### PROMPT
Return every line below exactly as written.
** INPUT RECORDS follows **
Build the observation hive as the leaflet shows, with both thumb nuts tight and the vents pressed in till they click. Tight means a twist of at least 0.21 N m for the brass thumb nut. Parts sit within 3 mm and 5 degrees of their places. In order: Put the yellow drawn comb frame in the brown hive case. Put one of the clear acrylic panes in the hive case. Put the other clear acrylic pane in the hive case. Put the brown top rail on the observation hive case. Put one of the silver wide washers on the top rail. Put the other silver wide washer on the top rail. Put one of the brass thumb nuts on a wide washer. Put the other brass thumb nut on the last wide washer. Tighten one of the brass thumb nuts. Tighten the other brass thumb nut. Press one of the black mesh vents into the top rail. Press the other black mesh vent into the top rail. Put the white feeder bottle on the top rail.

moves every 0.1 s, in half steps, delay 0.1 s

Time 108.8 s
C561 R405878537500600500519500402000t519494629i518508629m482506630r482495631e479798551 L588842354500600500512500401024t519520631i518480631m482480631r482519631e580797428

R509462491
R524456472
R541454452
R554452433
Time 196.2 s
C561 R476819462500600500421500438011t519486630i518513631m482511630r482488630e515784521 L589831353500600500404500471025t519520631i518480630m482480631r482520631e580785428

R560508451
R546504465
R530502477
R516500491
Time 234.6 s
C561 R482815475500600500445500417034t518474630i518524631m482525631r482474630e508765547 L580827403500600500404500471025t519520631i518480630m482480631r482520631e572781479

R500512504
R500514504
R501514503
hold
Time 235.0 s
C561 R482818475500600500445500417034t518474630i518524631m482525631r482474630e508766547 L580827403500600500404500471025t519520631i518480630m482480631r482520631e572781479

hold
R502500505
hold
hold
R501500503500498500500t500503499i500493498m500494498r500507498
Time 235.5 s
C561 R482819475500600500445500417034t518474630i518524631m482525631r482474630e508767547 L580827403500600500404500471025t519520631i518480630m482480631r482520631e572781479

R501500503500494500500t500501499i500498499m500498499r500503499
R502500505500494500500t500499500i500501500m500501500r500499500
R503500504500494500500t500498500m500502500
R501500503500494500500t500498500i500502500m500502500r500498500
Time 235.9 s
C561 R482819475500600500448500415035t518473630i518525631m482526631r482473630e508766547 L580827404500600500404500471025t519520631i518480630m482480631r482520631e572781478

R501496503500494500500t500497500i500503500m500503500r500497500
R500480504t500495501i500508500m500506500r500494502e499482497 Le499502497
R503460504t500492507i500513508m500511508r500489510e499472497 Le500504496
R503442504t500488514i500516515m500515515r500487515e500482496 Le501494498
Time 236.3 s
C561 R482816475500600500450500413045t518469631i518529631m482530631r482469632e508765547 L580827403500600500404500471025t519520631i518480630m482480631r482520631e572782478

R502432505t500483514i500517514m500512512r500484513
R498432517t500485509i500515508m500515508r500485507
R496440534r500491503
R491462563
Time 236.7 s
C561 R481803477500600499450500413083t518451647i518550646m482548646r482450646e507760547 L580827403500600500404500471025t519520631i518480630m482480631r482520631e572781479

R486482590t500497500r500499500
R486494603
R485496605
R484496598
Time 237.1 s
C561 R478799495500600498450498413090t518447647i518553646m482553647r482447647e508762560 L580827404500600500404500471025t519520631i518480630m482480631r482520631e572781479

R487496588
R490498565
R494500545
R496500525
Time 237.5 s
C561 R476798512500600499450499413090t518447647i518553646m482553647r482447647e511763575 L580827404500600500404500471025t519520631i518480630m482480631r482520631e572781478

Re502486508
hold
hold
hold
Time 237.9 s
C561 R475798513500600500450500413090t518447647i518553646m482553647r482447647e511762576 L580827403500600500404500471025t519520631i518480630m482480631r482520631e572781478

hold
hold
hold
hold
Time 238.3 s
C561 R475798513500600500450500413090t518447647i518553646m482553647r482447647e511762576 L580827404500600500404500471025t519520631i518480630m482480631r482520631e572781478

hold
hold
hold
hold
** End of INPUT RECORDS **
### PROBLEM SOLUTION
Build the observation hive as the leaflet shows, with both thumb nuts tight and the vents pressed in till they click. Tight means a twist of at least 0.21 N m for the brass thumb nut. Parts sit within 3 mm and 5 degrees of their places. In order: Put the yellow drawn comb frame in the brown hive case. Put one of the clear acrylic panes in the hive case. Put the other clear acrylic pane in the hive case. Put the brown top rail on the observation hive case. Put one of the silver wide washers on the top rail. Put the other silver wide washer on the top rail. Put one of the brass thumb nuts on a wide washer. Put the other brass thumb nut on the last wide washer. Tighten one of the brass thumb nuts. Tighten the other brass thumb nut. Press one of the black mesh vents into the top rail. Press the other black mesh vent into the top rail. Put the white feeder bottle on the top rail.

moves every 0.1 s, in half steps, delay 0.1 s

Time 108.8 s
C561 R405878537500600500519500402000t519494629i518508629m482506630r482495631e479798551 L588842354500600500512500401024t519520631i518480631m482480631r482519631e580797428

R509462491
R524456472
R541454452
R554452433
Time 196.2 s
C561 R476819462500600500421500438011t519486630i518513631m482511630r482488630e515784521 L589831353500600500404500471025t519520631i518480630m482480631r482520631e580785428

R560508451
R546504465
R530502477
R516500491
Time 234.6 s
C561 R482815475500600500445500417034t518474630i518524631m482525631r482474630e508765547 L580827403500600500404500471025t519520631i518480630m482480631r482520631e572781479

R500512504
R500514504
R501514503
hold
Time 235.0 s
C561 R482818475500600500445500417034t518474630i518524631m482525631r482474630e508766547 L580827403500600500404500471025t519520631i518480630m482480631r482520631e572781479

hold
R502500505
hold
hold
R501500503500498500500t500503499i500493498m500494498r500507498
Time 235.5 s
C561 R482819475500600500445500417034t518474630i518524631m482525631r482474630e508767547 L580827403500600500404500471025t519520631i518480630m482480631r482520631e572781479

R501500503500494500500t500501499i500498499m500498499r500503499
R502500505500494500500t500499500i500501500m500501500r500499500
R503500504500494500500t500498500m500502500
R501500503500494500500t500498500i500502500m500502500r500498500
Time 235.9 s
C561 R482819475500600500448500415035t518473630i518525631m482526631r482473630e508766547 L580827404500600500404500471025t519520631i518480630m482480631r482520631e572781478

R501496503500494500500t500497500i500503500m500503500r500497500
R500480504t500495501i500508500m500506500r500494502e499482497 Le499502497
R503460504t500492507i500513508m500511508r500489510e499472497 Le500504496
R503442504t500488514i500516515m500515515r500487515e500482496 Le501494498
Time 236.3 s
C561 R482816475500600500450500413045t518469631i518529631m482530631r482469632e508765547 L580827403500600500404500471025t519520631i518480630m482480631r482520631e572782478

R502432505t500483514i500517514m500512512r500484513
R498432517t500485509i500515508m500515508r500485507
R496440534r500491503
R491462563
Time 236.7 s
C561 R481803477500600499450500413083t518451647i518550646m482548646r482450646e507760547 L580827403500600500404500471025t519520631i518480630m482480631r482520631e572781479

R486482590t500497500r500499500
R486494603
R485496605
R484496598
Time 237.1 s
C561 R478799495500600498450498413090t518447647i518553646m482553647r482447647e508762560 L580827404500600500404500471025t519520631i518480630m482480631r482520631e572781479

R487496588
R490498565
R494500545
R496500525
Time 237.5 s
C561 R476798512500600499450499413090t518447647i518553646m482553647r482447647e511763575 L580827404500600500404500471025t519520631i518480630m482480631r482520631e572781478

Re502486508
hold
hold
hold
Time 237.9 s
C561 R475798513500600500450500413090t518447647i518553646m482553647r482447647e511762576 L580827403500600500404500471025t519520631i518480630m482480631r482520631e572781478

hold
hold
hold
hold
Time 238.3 s
C561 R475798513500600500450500413090t518447647i518553646m482553647r482447647e511762576 L580827404500600500404500471025t519520631i518480630m482480631r482520631e572781478

hold
hold
hold
hold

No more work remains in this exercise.